Pumpkinflowers: A Soldier’s Story
Algonquin Books of Chapel Hill, 2016
Hardcover. 242 pp. $25.00
As a former IDF infantry soldier who served in Israel’s first foray into Lebanon during the long months of Operation Litani (1978) and a frequent reader of narrative fiction and nonfiction by those with firsthand experience of the traumas and absurdities of war, I was immediately won over by Friedman’s lean, muscular, and profoundly empathic account of the horrific cost of defending an obscure hilltop fortification known as the Pumpkin in the security zone Israel established in south Lebanon a generation later.
As a haunting coming of age story Pumpkinflowers can be profitably read alongside Noam Chayut’s superb memoir, The Girl Who Stole My Holocaust. In very different yet equally essential ways, each author offers a profound immersion in the formation of the modern Israeli psyche and the corrosive effects of occupations and wars that never seem to quite end.
Friedman (whose first nonfiction book The Aleppo Codex won the Sami Rohr Prize) is a writer with rare observational gifts when it comes to both the human and natural landscape. Especially admirable is his devotion to telling the stories of others, especially those who sacrificed their lives in defending the outpost in the late 1990s.
These multifaceted portraits are as unforgettably elegiac and heartbreaking as any in the contemporary literary annals of war. One of these figures is Avi Ofner who struggles “to maintain a barbed exterior while hanging on to something of his childhood, hoarding a small supply of innocence in the hope that it would survive until his discharge.”

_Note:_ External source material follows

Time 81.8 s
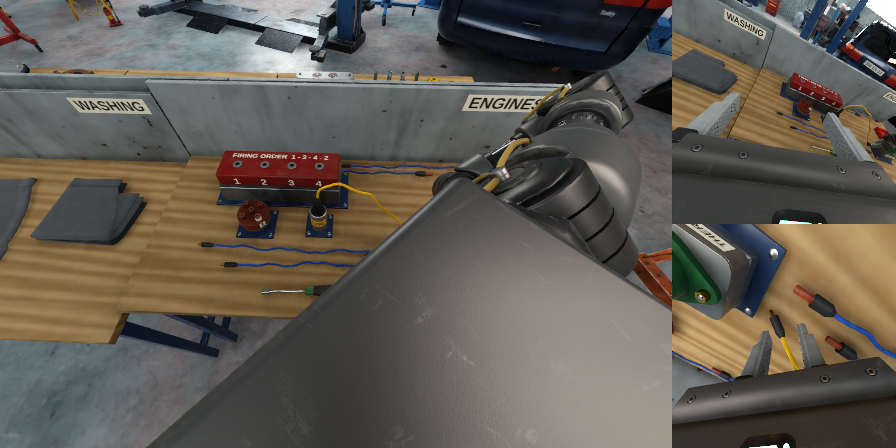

Friedman’s conscientious inclusion of the plaintive hopes and dreams of such young men, juxtaposed with their actions defending Israel’s security zone in perilous circumstances ensures that Pumpkinflowers is a consistently gripping if troubling chronicle.
Throughout, he moves fluidly from grippingly visceral scenes of combat (the enchanting pastoralism of south Lebanon is interspersed with very sudden and horrific violence) to life in Israel. Here he delineates the irrevocable transformation of Israeli society that took place in the aftermath of its withdrawal after groups like the Four Mothers movement (their heroic protests as some labeled them “Nasrallah’s Whores” probably deserves its own story) and tragedies such as the deaths of 73 soldiers in northern Israel in the infamous helicopter crash of 1997.
These groups helped ignite the country’s outrage over so many young lives cut short: “Something important in the mind of the country – an old utopian optimism – was laid to rest … . The Lebanon outposts were incubators for the Israelis of the age that followed: allergic to ideology, thinkers of small practical thoughts, livers of life between bombardments, expert in extracting the enjoyment possible from a constricted and endangered existence. The former soldiers…didn’t come back from Lebanon and devote themselves to politics, defense, or settling the frontiers but rather to the vigorous and stubborn building of private lives, and these combined energies have become the fuel driving the country.”
Whether one thinks that changed ethos is altogether laudable, Friedman is a persuasive witness and participant. In the end, the reader is left with the haunting question of whether the defense of such fortifications was worth so many lost lives.
Intriguingly, just two years after leaving Lebanon for the last time as a soldier, Friedman returns as a Canadian tourist and his human encounters on his trek from Beirut (the fashionable city’s cosmopolitan grace is ultimately spoiled for him by the appearance of the infamous anti-Semitic forgery, Protocols of the Elders of Zion, in its best bookstores) to the forlorn site of the former Pumpkin, a region now dominated by Hezbollah fighters, are chillingly rendered.
Drawing so very meaningfully on a variety of materials (diaries, interviews with the loved ones of fallen soldiers, letters, archival documents, and of course his own achingly vivid memories), Friedman presents war’s surrealism and hyperrealism, a society’s helpless anguish and frustration over mounting losses in a meaningless conflict, and indelible vignettes of the young soldiers themselves, with lyrical and tragic force.
Ranen Omer-Sherman is the JHFE Endowed Chair in Judaic Studies at the University of Louisville. His most recent book is Imagining the Kibbutz: Visions of Utopia in Literature & Film, and he is coeditor of Narratives of Dissent: War in Contemporary Israeli Arts and Culture.